Она засмеялась и, чуть смутившись, ответила, что не смогла бы сделать выбор.

– Да, и все же предположим: вас попросили выбрать картину. – Продолжая смотреть ей в глаза, я игривым тоном добавил: – Прошу вас, Алекс, выберите для меня картину, этим вы доставите мне истинное удовольствие.

Я поднялся, снял со станка картину и, подойдя к окну, повернул ее к свету.

– Вот эта вам нравится?

– Да… – она нерешительно смолкла. – Конечно, я…

Алекс бросила на Шама отчаянный взгляд. Мне показалось, что он «мысленно» пожал плечами. Я знаю, это слово если и не банальное, то довольно широко употребимое, но более подходящее мне не приходило в голову.

Она растерянно добавила:

– Но есть еще и другие…

Любитель живописи, которого я изображал, повернулся к Шаму:

– Вы согласны продать мне эту картину?

Слово было сказано, то самое неприятное слово, которого, по всей видимости, так опасался Шам. И тут же я почувствовал, что оно каким-то образом унижало его. Он бросил короткий взгляд на Алекс, но, как мне показалось, не смог завладеть ее вниманием. Что происходило? Неужели она особенно дорожила именно этой картиной? Шам медлил с ответом. Тогда я взял другую картину и повернул ее к окну, как первую:

– Тогда, может быть, эту? – признаю, Алекс была права: я и сам не знал, какую выбрать.

Я постарался повернуть разговор так, чтобы в нем еще раз прозвучало слово продавать. Все в их отношениях было таким тонким, неуловимым! Эта тонкость пьянила меня и в то же время раздражала. Совершенно очевидно, что, прикоснувшись к первой картине, я каким-то образом испортил Алекс настроение, однако стоило мне взять в руки другую работу, как его градус заметно повысился. Я намеренно вернулся к первой, делая вид, что еще не решил, каким все же будет мой окончательный выбор. Мраморное яблоко тут же появилось в руках Алекс, и она снова стала катать его на бедрах, но на этот раз заметно быстрее. Тогда, не переставая исподтишка следить за ее движениями, я стал развлекаться, расставляя другие картины по всей комнате. В зависимости от того, к каким полотнам я прикасался, ее красивые длинные пальцы то сильнее, то слабее сжимали каменный плод. И тогда меня словно озарило, я вдруг понял, что на самом деле покупал не картину, а их самих… причем и они, и я прекрасно сознавали это. Я тотчас же изменил свою тактику:

– Ну, хорошо, нам некуда торопиться. Чем больше я смотрю на эти картины, тем больше они мне нравятся… все без исключения.
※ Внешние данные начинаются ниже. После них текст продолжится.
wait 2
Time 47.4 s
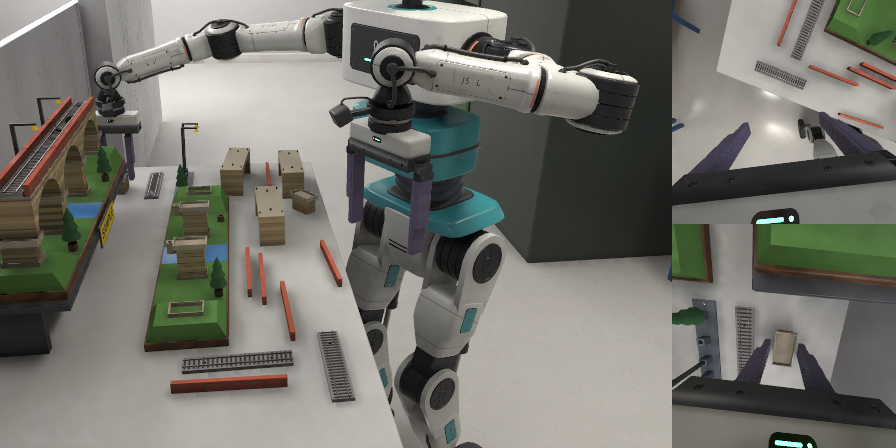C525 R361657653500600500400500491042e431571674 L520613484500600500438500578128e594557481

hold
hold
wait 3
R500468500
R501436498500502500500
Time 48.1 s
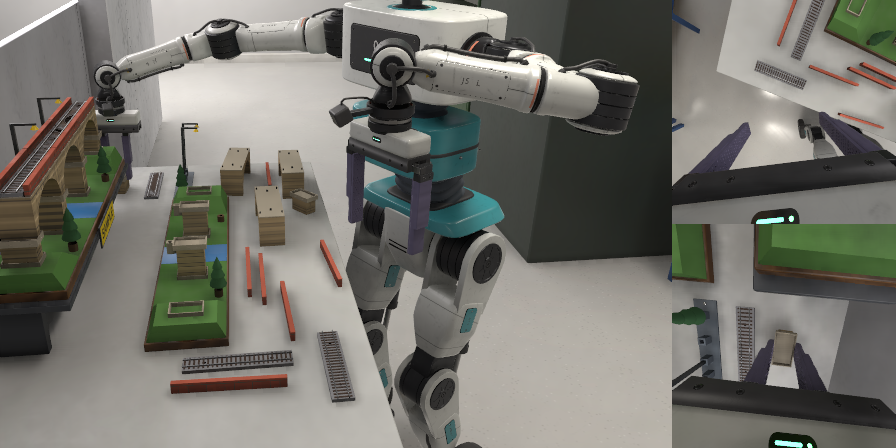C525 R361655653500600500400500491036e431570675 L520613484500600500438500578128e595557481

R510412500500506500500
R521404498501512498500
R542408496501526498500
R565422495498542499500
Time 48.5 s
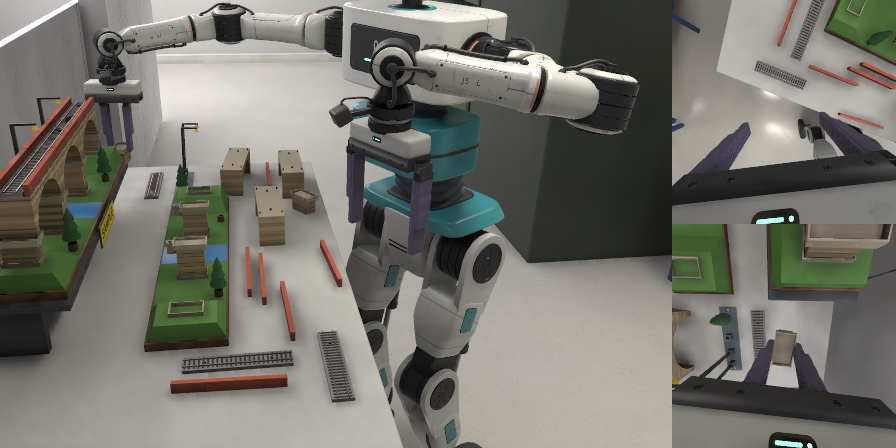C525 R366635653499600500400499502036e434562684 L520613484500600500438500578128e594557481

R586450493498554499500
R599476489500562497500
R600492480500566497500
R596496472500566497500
Может быть, вы согласитесь…

Но тут меня перебил этот идиот Верне, в очередной раз едва не завалив все дело.

– Конечно, они согласны! – воскликнул он с почти патетической убежденностью. – Что за вопрос! – И добавил те самые слова, которых не следовало произносить ни в коем случае: – Сейчас им как никогда нужны деньги.

Шам поставил на место очередную картину и медленно произнес, не скрывая иронии:

– Да, вы знаете, у художника все картины продаются.
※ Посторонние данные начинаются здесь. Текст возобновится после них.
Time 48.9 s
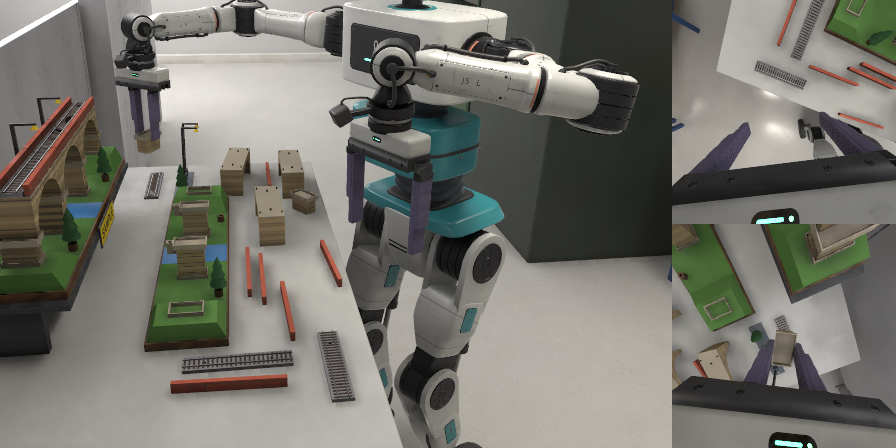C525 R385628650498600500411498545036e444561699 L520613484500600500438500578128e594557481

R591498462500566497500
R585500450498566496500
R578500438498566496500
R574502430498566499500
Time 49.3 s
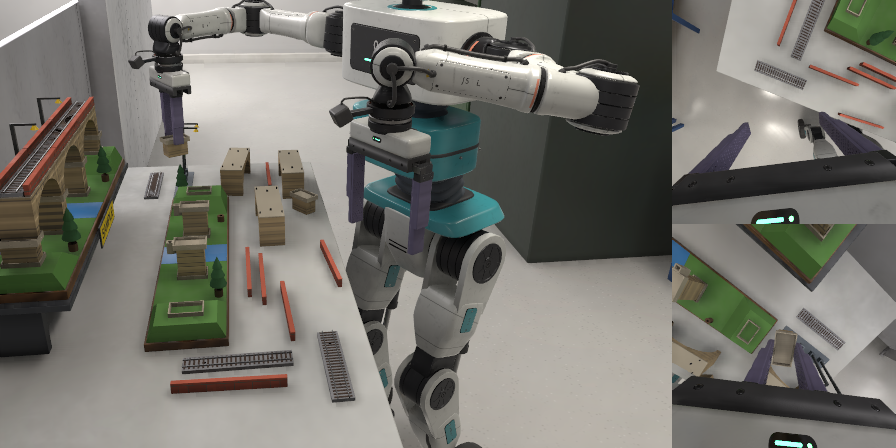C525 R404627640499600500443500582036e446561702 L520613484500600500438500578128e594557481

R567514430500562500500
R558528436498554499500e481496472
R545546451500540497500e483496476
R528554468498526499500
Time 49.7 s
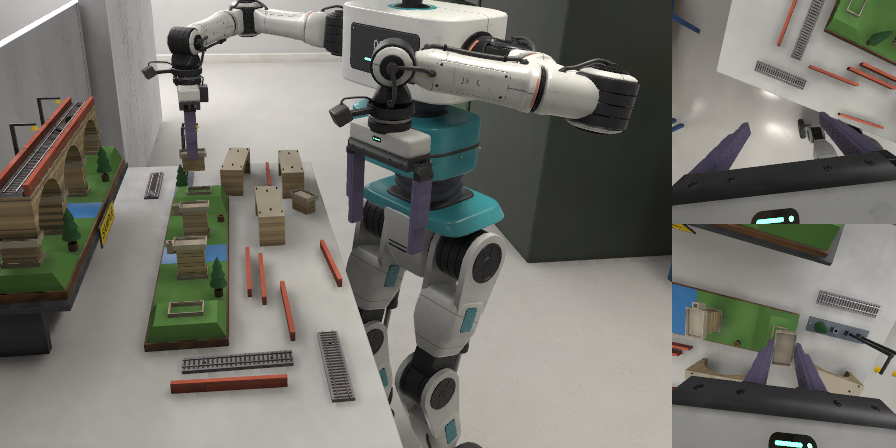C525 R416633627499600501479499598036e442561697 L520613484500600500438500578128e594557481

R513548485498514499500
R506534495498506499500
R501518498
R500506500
Истинный смысл его слов был очевиден: продается все. Порядок, подумал я, завершим первый этап. Непринужденным и вместе с тем робким движением я достал бумажник, быстро вытащил все находившиеся в нем купюры и, не считая, положил их на кровать. На самом деле там было пять тысяч франков – сумма по тем временам огромная и намного превышавшая истинную стоимость моего приобретения. Я увидел в глазах Верне растерянность, граничащую с испугом, и на какое-то время почувствовал себя так, будто допустил непростительную оплошность.

– Будем считать, что вы получили аванс за эту картину, – я дотронулся до первой работы, – или за какую-нибудь другую… И даже за две, если вы согласны оставить за мной пару. Мне, действительно, нравятся все полотна, но это не к спеху. В данный момент мы переезжаем в новую квартиру, и я хотел бы вернуться к вам вместе с Мари. Там, где мы сейчас устраиваемся, свободного места хоть отбавляй.
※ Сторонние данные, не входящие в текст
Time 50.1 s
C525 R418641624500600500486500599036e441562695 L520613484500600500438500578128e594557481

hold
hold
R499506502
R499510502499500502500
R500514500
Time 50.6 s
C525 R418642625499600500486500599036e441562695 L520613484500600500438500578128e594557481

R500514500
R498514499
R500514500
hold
Я снова коснулся рукой рамы первой картины.

– Но в любом случае вот эта станет отныне моей любимой.

Я поймал взгляд Алекс и улыбнулся ей, рискнув вложить в свою улыбку нечто похожее на духовную близость.

Вот теперь все пойдет по-иному. Наконец-то я избавился от Верне. Мне не нужен свидетель! На следующий день, ровно в одиннадцать с четвертью, после долгих раздумий я решил подняться на седьмой этаж по черной лестнице, которая вела к их мансарде. Наиболее подходящим предлогом для этого визита послужил фотоальбом со снимками женщин, которые вознесли историю Голливуда до уровня мифа. Накануне я рассказывал об этой книге и теперь хотел преподнести ее Алекс в качестве подарка. Тем самым я ненавязчиво проводил параллель между ней и неосязаемыми, но такими чувственными образами кино-див. Ава, Джоан, Джейн, Лорин, Джин… Харлоу, конечно, Тельма, Полетт, Кэрол, Грета, Лупе Велес и, естественно, глупышка Мэрилин, которая в те годы служила для нас, одержимых кинематографом, постоянным объектом иронии и насмешек… Принести к ним в дом этот женский каталог было равносильно признанию, что для меня Алекс совершенно естественно вписывается в круг этих прелестниц, недоступных и оттого еще более желанных, но которыми, вместе с тем, уже втайне обладаешь. Только в отличие от них при малейшем движении Алекс, как я вчера заметил, по тесной спальне-мастерской струился ее ни с чем не сравнимый аромат и нежное тепло, и это еще больше распаляло мое желание. По правде говоря, сначала я хотел принести ей роман, о котором рассказывал накануне за обедом, но, в конечном счете, остановил свой выбор на альбоме с фотографиями полуобнаженных звезд, посчитав, что еще рановато рассчитывать на ее готовность делить со мной такое времяпрепровождение, как чтение книги, и особенно романа. Эти кадры из знаменитых американских фильмов намекали на то, что между нами возникло нечто, не связанное с Шамом. Торопиться некуда, говорил я себе, жертва достойна изощренной игры, тонкость которой возбудит нас еще больше. Что такое книга, если не самое надежное средство наладить тесную связь – нет, не с автором, а между теми, кто ее читает? Что мы ищем в большинстве произведений? Знаки соучастия. Зачем мы стараемся сохранить в памяти названия книг, фильмов, картин; для чего стремимся выделиться, узнавая музыкальное произведение по одному, случайно услышанному такту; почему нам так важно вспомнить, без особой на то нужды, зачастую труднопроизносимое имя знаменитого баса, сопрано, контральто или тенора, если не для того, чтобы быть в числе тех, кто не представляет своего существования в общей массе?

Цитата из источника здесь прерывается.